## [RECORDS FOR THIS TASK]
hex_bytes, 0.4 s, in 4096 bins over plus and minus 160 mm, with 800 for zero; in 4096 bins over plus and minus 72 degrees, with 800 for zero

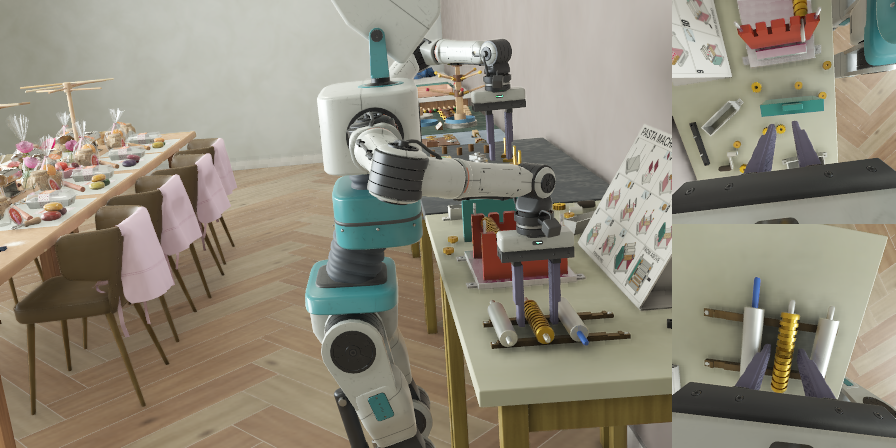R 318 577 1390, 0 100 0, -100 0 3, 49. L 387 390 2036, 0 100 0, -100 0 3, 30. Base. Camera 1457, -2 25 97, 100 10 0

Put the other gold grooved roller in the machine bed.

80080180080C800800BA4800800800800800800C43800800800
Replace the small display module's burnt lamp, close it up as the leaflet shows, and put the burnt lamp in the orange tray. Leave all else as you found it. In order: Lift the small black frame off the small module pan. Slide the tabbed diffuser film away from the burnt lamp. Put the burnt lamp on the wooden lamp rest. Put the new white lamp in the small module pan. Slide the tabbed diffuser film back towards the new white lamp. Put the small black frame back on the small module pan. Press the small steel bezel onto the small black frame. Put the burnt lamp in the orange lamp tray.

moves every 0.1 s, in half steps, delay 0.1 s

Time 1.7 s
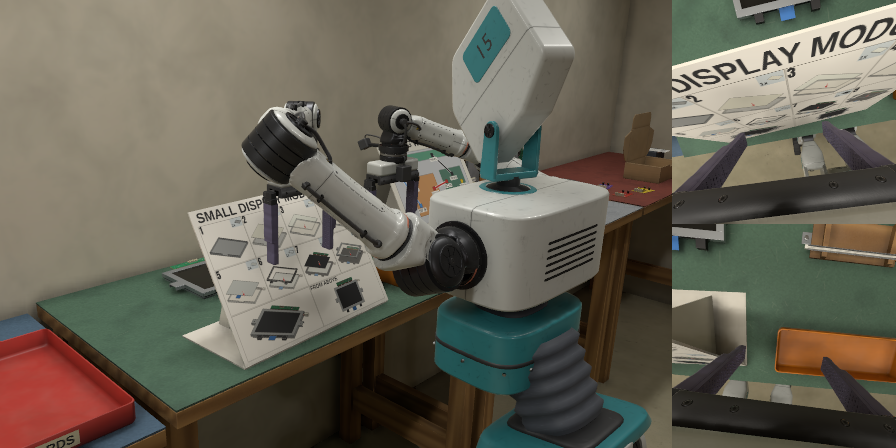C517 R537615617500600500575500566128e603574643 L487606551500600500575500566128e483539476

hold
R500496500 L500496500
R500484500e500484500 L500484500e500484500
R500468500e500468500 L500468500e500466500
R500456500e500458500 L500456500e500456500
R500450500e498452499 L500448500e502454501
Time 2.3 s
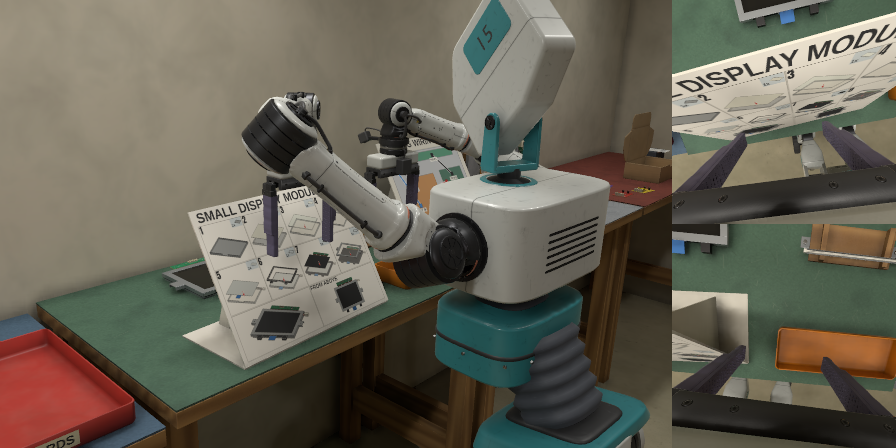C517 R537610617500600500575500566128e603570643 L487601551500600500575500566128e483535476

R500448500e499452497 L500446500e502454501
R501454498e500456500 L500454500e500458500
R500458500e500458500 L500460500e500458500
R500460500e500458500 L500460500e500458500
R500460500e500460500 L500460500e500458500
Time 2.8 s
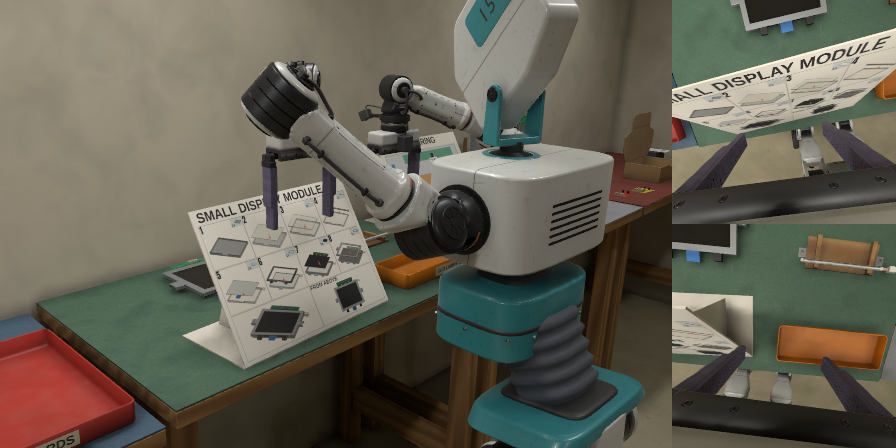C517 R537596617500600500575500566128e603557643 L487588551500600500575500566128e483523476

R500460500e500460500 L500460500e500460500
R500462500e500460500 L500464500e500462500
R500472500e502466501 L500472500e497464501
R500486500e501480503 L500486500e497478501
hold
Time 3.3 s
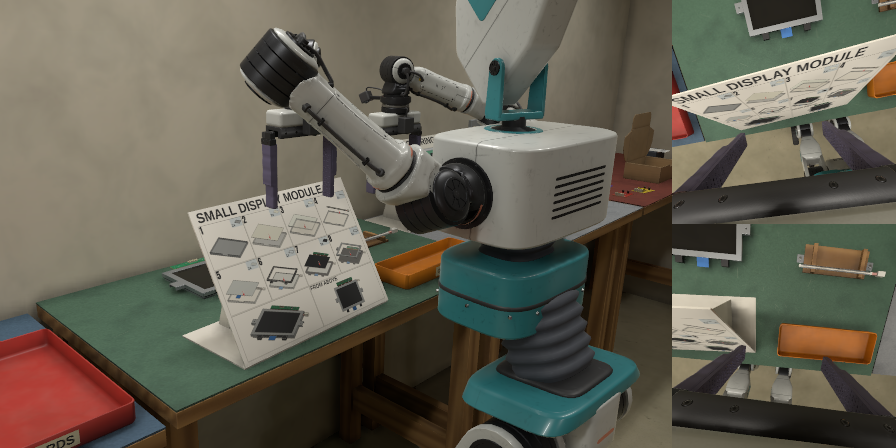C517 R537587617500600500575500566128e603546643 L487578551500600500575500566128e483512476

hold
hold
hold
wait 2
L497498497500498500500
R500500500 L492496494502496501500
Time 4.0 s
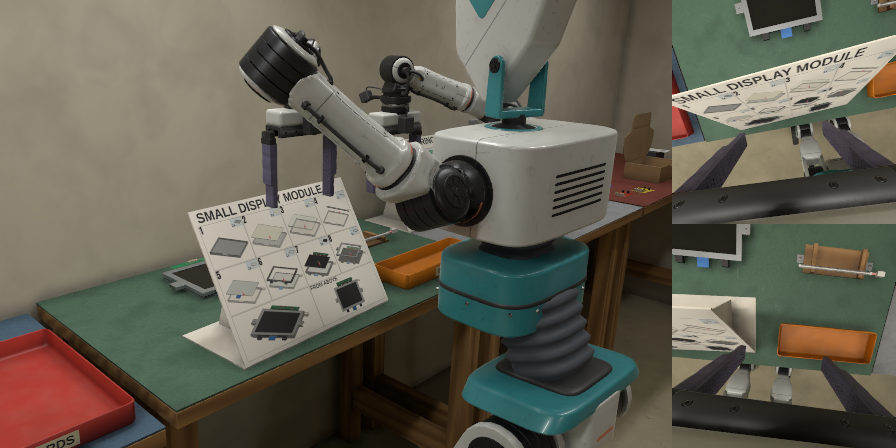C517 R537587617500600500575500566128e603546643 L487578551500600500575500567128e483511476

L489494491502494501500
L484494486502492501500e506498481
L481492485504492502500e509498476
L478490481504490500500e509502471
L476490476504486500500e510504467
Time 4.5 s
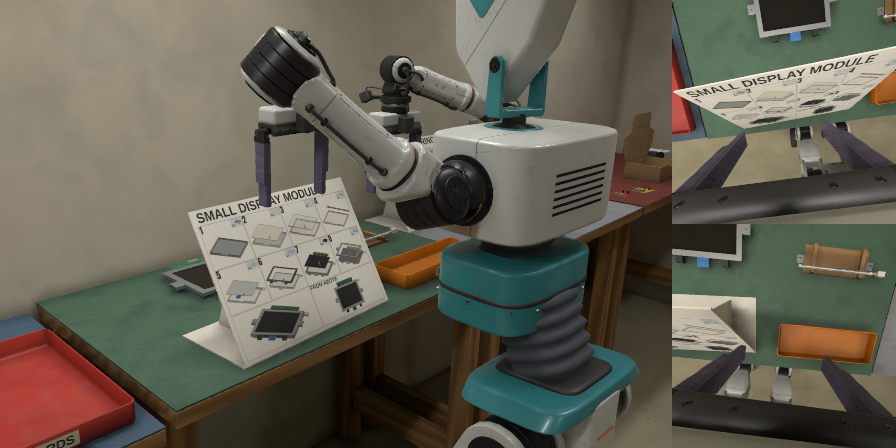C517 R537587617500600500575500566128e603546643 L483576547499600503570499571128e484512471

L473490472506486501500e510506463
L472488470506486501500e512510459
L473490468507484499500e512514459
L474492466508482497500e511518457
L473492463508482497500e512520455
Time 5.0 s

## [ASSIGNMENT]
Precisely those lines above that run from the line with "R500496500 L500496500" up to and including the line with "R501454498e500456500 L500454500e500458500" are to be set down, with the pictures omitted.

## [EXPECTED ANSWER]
R500496500 L500496500
R500484500e500484500 L500484500e500484500
R500468500e500468500 L500468500e500466500
R500456500e500458500 L500456500e500456500
R500450500e498452499 L500448500e502454501
Time 2.3 s
C517 R537610617500600500575500566128e603570643 L487601551500600500575500566128e483535476

R500448500e499452497 L500446500e502454501
R501454498e500456500 L500454500e500458500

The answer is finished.